Élodie Li: Ma philosophie culinaire repose sur deux piliers : le respect absolu du produit et la recherche de la simplicité. Je crois fermement que c’est souvent dans les choses les plus épurées que l’on trouve la plus grande richesse gustative. Lorsque je travaille des poissons de mer, par exemple, j’aime les sublimer en les manipulant le moins possible, car leur qualité intrinsèque mérite d’être mise en avant. Je veux que mes clients ressentent la fraîcheur et la pureté du produit, sans artifice superflu. Cela dit, simplicité ne signifie pas renoncement à la créativité. Je m’efforce de créer des associations de saveurs subtiles, qui surprennent par leur équilibre plus que par leur excentricité. Parfois, une touche d’épices grillées, une texture inattendue ou une technique peu conventionnelle peut transformer un plat classique en quelque chose d’innovant.

International Leader: Votre engagement envers l’éco-durabilité en cuisine va au-delà du simple zéro déchet. Comment intégrez-vous cette philosophie dans l’ensemble de votre processus créatif ? Estimez-vous que cette approche modifie la relation entre le chef, le produit et le terroir ?

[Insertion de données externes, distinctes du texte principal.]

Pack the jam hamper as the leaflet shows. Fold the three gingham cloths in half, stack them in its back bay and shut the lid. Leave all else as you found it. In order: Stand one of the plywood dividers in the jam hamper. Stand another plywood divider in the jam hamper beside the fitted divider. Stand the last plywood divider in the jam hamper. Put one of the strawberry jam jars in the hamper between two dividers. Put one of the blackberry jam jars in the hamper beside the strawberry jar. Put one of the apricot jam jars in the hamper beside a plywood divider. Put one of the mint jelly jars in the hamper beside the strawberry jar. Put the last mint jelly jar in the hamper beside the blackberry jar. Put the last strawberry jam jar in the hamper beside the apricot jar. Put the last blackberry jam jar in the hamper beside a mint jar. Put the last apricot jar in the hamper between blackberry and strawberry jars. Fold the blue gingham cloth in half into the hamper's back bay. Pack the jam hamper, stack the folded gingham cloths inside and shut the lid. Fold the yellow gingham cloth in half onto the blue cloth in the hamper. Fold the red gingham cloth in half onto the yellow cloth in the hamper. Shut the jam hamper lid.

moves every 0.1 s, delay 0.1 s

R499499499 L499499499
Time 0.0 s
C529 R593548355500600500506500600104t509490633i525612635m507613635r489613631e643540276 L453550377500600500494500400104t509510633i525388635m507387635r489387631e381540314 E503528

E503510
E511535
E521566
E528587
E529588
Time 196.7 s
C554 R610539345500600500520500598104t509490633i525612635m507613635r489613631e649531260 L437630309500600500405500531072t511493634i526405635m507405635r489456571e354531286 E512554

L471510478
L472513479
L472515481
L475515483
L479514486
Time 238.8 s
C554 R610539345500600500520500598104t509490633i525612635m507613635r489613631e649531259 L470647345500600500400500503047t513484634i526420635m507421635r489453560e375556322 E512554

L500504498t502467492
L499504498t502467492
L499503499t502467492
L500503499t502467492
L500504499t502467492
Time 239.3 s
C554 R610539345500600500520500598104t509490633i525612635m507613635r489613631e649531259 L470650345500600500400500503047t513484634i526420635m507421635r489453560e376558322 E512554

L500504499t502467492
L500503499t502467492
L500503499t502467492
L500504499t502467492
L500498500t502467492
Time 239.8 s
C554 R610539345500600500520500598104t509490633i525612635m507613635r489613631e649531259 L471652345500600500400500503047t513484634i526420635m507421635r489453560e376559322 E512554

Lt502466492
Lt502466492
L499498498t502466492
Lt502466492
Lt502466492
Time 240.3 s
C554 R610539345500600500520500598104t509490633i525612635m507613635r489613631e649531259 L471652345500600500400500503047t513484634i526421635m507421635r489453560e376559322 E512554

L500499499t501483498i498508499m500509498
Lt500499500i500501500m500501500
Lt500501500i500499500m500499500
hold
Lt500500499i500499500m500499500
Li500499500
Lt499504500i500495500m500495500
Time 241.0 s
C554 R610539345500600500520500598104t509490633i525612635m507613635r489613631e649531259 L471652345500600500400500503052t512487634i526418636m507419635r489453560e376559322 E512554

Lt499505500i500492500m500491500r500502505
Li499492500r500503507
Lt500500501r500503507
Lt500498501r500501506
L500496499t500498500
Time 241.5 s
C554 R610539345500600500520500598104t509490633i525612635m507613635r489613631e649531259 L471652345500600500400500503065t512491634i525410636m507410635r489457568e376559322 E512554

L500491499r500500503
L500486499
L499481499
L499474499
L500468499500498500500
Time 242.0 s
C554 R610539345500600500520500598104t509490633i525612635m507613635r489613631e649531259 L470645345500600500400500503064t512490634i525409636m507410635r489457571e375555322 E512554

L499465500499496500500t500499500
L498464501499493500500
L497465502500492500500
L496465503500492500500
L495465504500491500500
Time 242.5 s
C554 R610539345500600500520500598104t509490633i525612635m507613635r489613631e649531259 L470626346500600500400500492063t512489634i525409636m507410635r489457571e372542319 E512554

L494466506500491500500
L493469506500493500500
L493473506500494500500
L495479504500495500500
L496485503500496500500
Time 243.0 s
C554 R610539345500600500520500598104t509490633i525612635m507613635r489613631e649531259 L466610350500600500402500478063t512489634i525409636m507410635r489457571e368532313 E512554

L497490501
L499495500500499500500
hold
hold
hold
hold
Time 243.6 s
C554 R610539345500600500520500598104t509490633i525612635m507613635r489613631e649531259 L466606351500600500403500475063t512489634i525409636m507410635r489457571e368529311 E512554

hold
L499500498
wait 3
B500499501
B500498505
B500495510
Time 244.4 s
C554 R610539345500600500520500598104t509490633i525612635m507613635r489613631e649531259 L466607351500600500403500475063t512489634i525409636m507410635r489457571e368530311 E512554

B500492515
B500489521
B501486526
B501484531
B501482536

Élodie Li: Absolument. Pour moi, l’éco-durabilité est bien plus qu’une simple tendance ou un engagement à ne pas gaspiller. C’est une manière de penser et de concevoir la cuisine à chaque étape du processus. Cela commence bien avant que je n’entre en cuisine, au moment

où je choisis mes fournisseurs, qui doivent respecter les mêmes valeurs que moi en matière de durabilité. Je privilégie les circuits courts et les producteurs locaux. Cette philosophie influence également la façon dont je conçois mes menus. Plutôt que de me concentrer d’abord sur une idée de plat, je réfléchis à la manière dont chaque ingrédient peut être utilisé à 100 %. Par exemple, si je choisis de travailler un légume, je vais m’assurer que chaque partie, des feuilles aux racines, trouve une place dans mes plats, même si cela signifie les transformer de façon créative. Ce défi pousse également mes équipes à être plus inventives et à sortir des sentiers battus, en trouvant des solutions pour valoriser ce qui, dans d’autres cuisines, pourrait être jeté.

Nous ne voyons plus simplement les ingrédients comme des moyens de réaliser des plats, mais comme des éléments à respecter, à comprendre, et à utiliser dans leur totalité. Cette approche oblige aussi à être plus attentif à la saisonnalité et aux cycles naturels. Ce qui est formidable, c’est que cela nous pousse à toujours repenser nos méthodes et à développer une cuisine qui est non seulement respectueuse de l’environnement, mais aussi plus connectée au terroir.

International Leader: Vous évoquez souvent votre passion pour l’art et le lien que vous entretenez avec la nature. Comment ces deux univers, si éloignés de la cuisine, influencent-ils votre approche culinaire et comment cela se traduit-il dans vos plats ?

Élodie Li: L’art et la nature nourrissent ma créativité de manière indirecte mais essentielle. L’art est pour moi une forme d’expression qui me permet d’explorer des idées et des émotions que je transpose ensuite dans mes créations culinaires. Quand je peins ou sculpte, je me concentre sur les textures, les formes, les couleurs et l’harmonie des éléments — des concepts qui se retrouvent également dans l’assiette. La cuisine, à bien des égards, est une autre forme d’art : la façon dont on dispose les ingrédients, les jeux de textures, l’équilibre visuel. Mon approche en cuisine est souvent influencée par cette recherche de beauté et d’émotion que je retrouve dans mes pratiques artistiques. Quant à la nature, elle est une source d’inspiration inépuisable. Travailler en Savoie, avec ses montagnes et ses lacs, me reconnecte à l’essentiel : le respect du terroir, des saisons, et des produits locaux. Lorsque je pars en randonnée ou en  pêche, cela m’offre une sorte de ressourcement qui se traduit par une cuisine plus authentique, plus connectée à la terre. Je pense que l’art et la nature me permettent de voir la cuisine sous un angle plus holistique, où chaque plat raconte une histoire et où l’esthétique et le respect de l’environnement sont aussi importants que les saveurs.